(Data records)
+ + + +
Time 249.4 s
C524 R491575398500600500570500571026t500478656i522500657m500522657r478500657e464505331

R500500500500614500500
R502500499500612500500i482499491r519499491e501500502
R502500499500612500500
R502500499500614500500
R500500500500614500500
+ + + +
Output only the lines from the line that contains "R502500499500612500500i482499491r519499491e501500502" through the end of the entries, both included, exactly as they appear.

R502500499500612500500i482499491r519499491e501500502
R502500499500612500500
R502500499500614500500
R500500500500614500500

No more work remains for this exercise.